Tim Mcguire United Feature Syndicate

While Kevin Spacey is one of my favorite actors, I have never known him to be a philosopher. This quotation of his has been impossible to escape, since I read it on one of those quotation desk calendars: “If you’ve done well in whatever business you are in, you should spend at least half your time sending the elevator back down.”

“Sending the elevator back down” is a sensational image to illustrate our debt to young people and to people who have not achieved the success some of us have enjoyed. I hope I have sent the elevator back down with some of these columns that reflect my 30 years of mistakes and lessons in a corporate environment. When I teach at universities and in the seminars I conduct I am trying to use what I’ve experienced to help others.

One of my closest friends enjoyed a sensational newspaper career, but often it seems he relishes the successes of the people he mentored or tutored more than he appreciates his own accomplishments. When he brags on the accomplishments of “his people,” it is obvious “sending the elevator back down” is one of the great joys of his life. His wife is proud of what he’s done for other people, but I know she has raised her eyebrows more than once over his intensity in helping people get jobs, promotions and honors.

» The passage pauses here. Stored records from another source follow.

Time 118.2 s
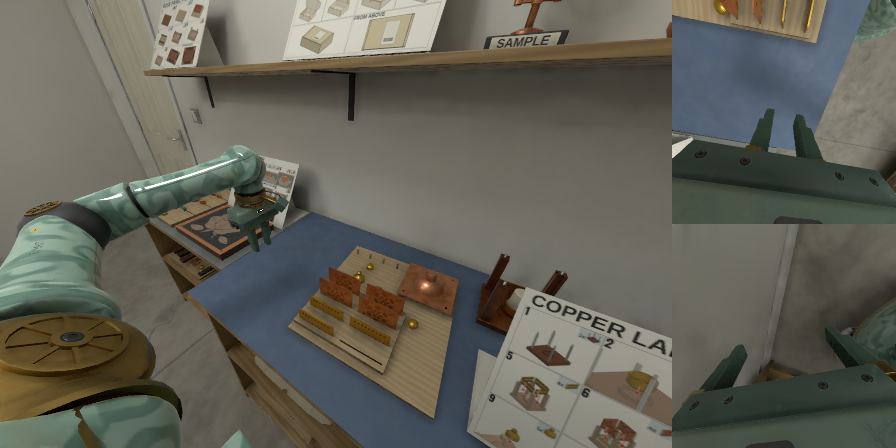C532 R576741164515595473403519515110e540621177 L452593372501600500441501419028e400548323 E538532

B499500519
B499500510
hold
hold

My youngest son is about to graduate from college and he’s doing his final “for credit” internship. He’s on top of the world because he has encountered a reporter and a producer at a TV station who do not regard him as a mere piece of meat passing through their halls. They not only value him, they are intent on teaching him.

Both men have counseled Jeff about his career and helped him with his audition tape even when it requires a lot of extra time. They have worked hard to make sure Jeff has a variety of assignments and learns everything he will need in the work world. Both those men know that “sending the elevator back down” is rewarding for them and for Jeff.

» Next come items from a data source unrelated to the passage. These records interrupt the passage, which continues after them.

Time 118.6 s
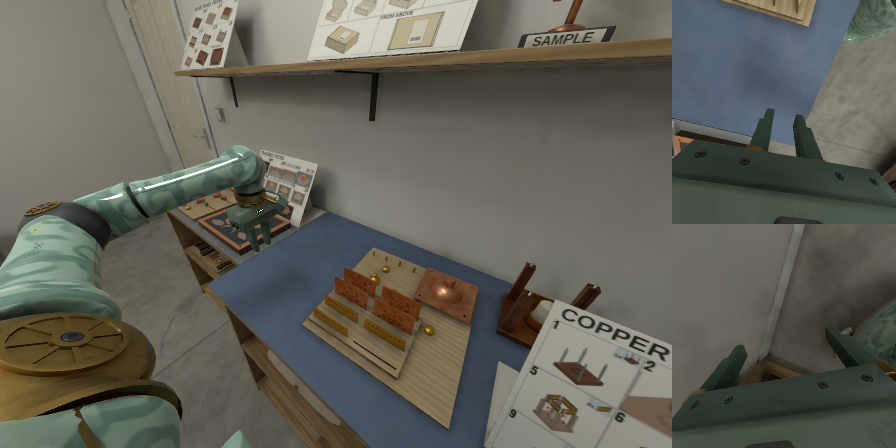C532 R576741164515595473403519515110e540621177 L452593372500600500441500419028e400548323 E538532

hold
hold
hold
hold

This whole concept is similar to the one set forth by Catherine Ryan Hyde, the author of the book “Pay it Forward,” which was later made into a movie starring Kevin Spacey. My e-mail friend, Karen Hoffman from St. Louis, whom I have written about before, is an ardent advocate of “Pay it Forward.”

She said Ryan Hyde “had an experience with her old car catching fire, late at night, in a high-crime area. Her car was saved by strangers in that area rushing toward her. (At first she wondered if they were coming to harm her) then they left before she could thank them.” Hoffman says that was the beginning of the concept behind “Pay it Forward.”

Hoffman wrote me this: “Tim, if the premise behind ‘Pay it Forward’ were embraced, in your lifetime you would choose to do three significant things to help someone else (more than a random act of kindness) and the people you helped could not do anything in return for you, but you request that they pay it forward to three people in their life …”

Hoffman wrote, “Think of the math on this…3 x 3, 9 x 3, 27 x 3, 81 x 3, 243 x 3, 729 x 3, 2187 x 3, 6561 x 3, 19683 x 3, 59,049, 177,147 x 3, 531,441 x 3, 1,594,323 x 3, 4,782,969 x 3, 14,348,907 x 3, 43,046,721 etc.”

Both the math and the premise are staggering. In a “me-first” world the concept of truly changing other people’s lives with genuine kindness is not one that is easily embraced. Yet, think of what the concept could do just in your own workplace. An atmosphere that encouraged and accepted “sending the elevator back down” and “paying it forward” would create high-performance and spiritually rewarding workplaces, which could change American capitalism.

Dreaming can be good for the soul.

Resource for your search: “Pay It Forward” by Catherine Ryan Hyde (Pocket, 2000)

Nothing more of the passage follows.